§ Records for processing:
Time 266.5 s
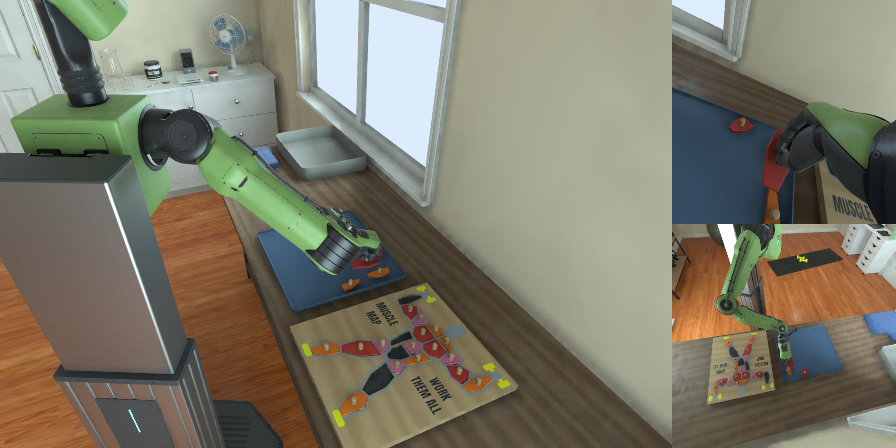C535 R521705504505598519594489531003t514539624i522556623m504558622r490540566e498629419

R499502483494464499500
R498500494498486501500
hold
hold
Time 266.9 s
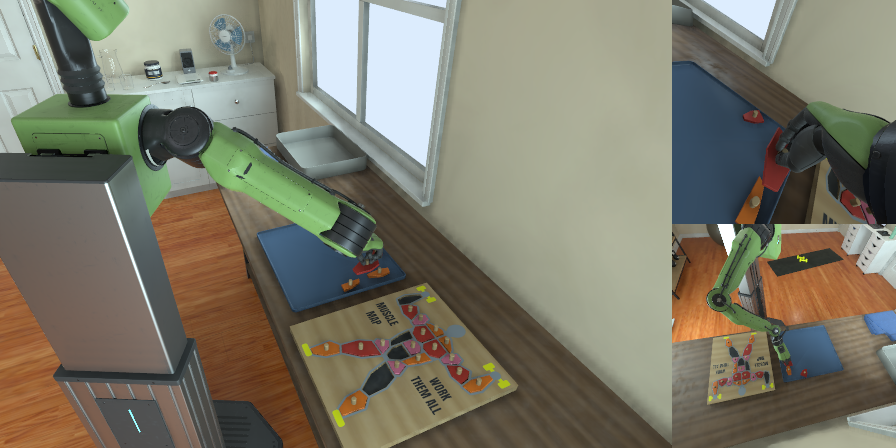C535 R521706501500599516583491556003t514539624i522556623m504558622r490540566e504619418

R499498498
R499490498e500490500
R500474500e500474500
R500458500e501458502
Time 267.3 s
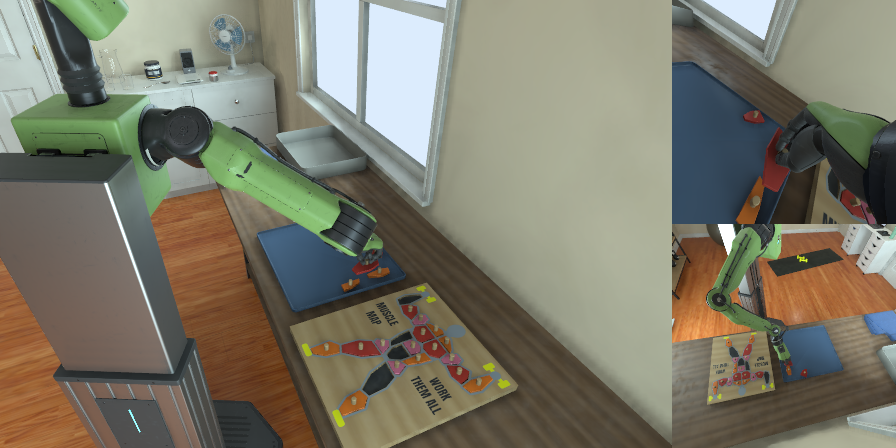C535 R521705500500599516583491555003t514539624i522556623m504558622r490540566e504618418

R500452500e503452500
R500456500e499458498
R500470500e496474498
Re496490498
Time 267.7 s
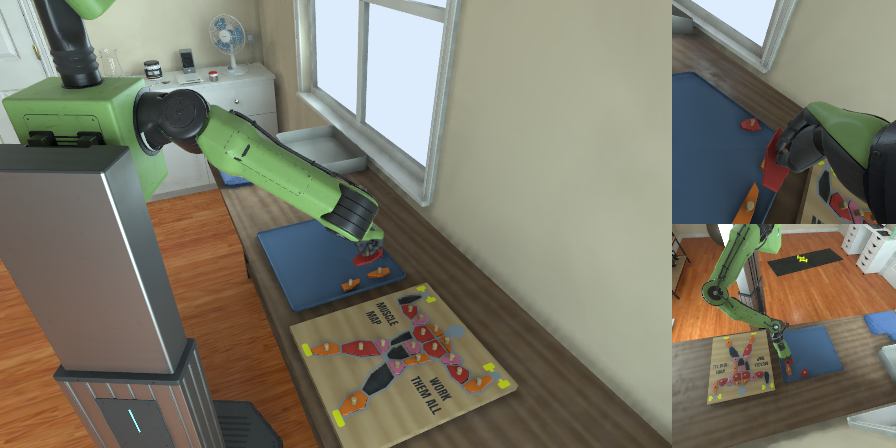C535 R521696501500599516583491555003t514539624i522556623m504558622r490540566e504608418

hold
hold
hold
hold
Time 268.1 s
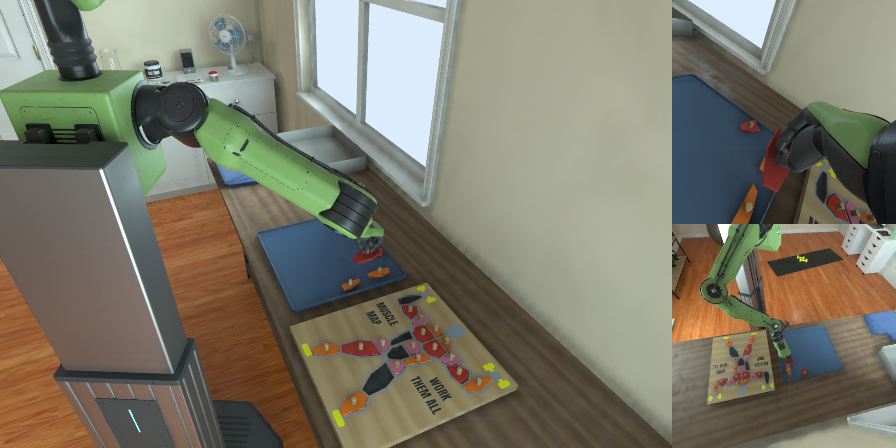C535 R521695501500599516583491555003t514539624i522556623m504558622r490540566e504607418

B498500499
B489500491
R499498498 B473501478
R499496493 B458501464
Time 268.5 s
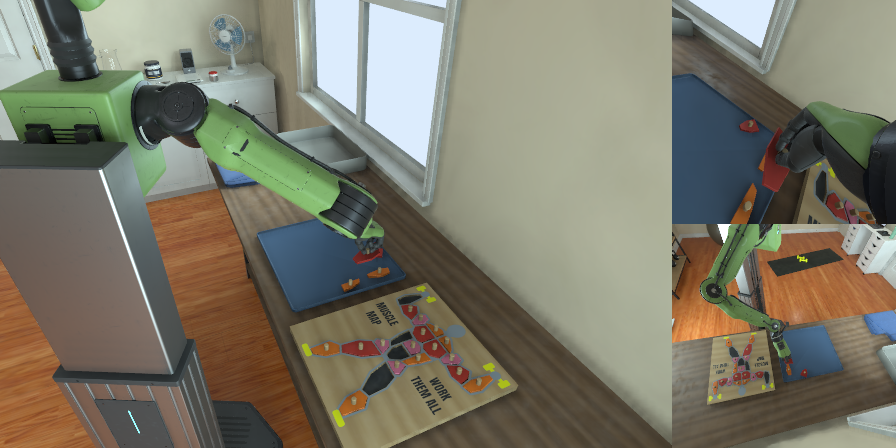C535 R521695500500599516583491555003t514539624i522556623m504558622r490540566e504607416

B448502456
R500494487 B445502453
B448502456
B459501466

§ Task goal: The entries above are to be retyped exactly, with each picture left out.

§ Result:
Time 266.5 s
C535 R521705504505598519594489531003t514539624i522556623m504558622r490540566e498629419

R499502483494464499500
R498500494498486501500
hold
hold
Time 266.9 s
C535 R521706501500599516583491556003t514539624i522556623m504558622r490540566e504619418

R499498498
R499490498e500490500
R500474500e500474500
R500458500e501458502
Time 267.3 s
C535 R521705500500599516583491555003t514539624i522556623m504558622r490540566e504618418

R500452500e503452500
R500456500e499458498
R500470500e496474498
Re496490498
Time 267.7 s
C535 R521696501500599516583491555003t514539624i522556623m504558622r490540566e504608418

hold
hold
hold
hold
Time 268.1 s
C535 R521695501500599516583491555003t514539624i522556623m504558622r490540566e504607418

B498500499
B489500491
R499498498 B473501478
R499496493 B458501464
Time 268.5 s
C535 R521695500500599516583491555003t514539624i522556623m504558622r490540566e504607416

B448502456
R500494487 B445502453
B448502456
B459501466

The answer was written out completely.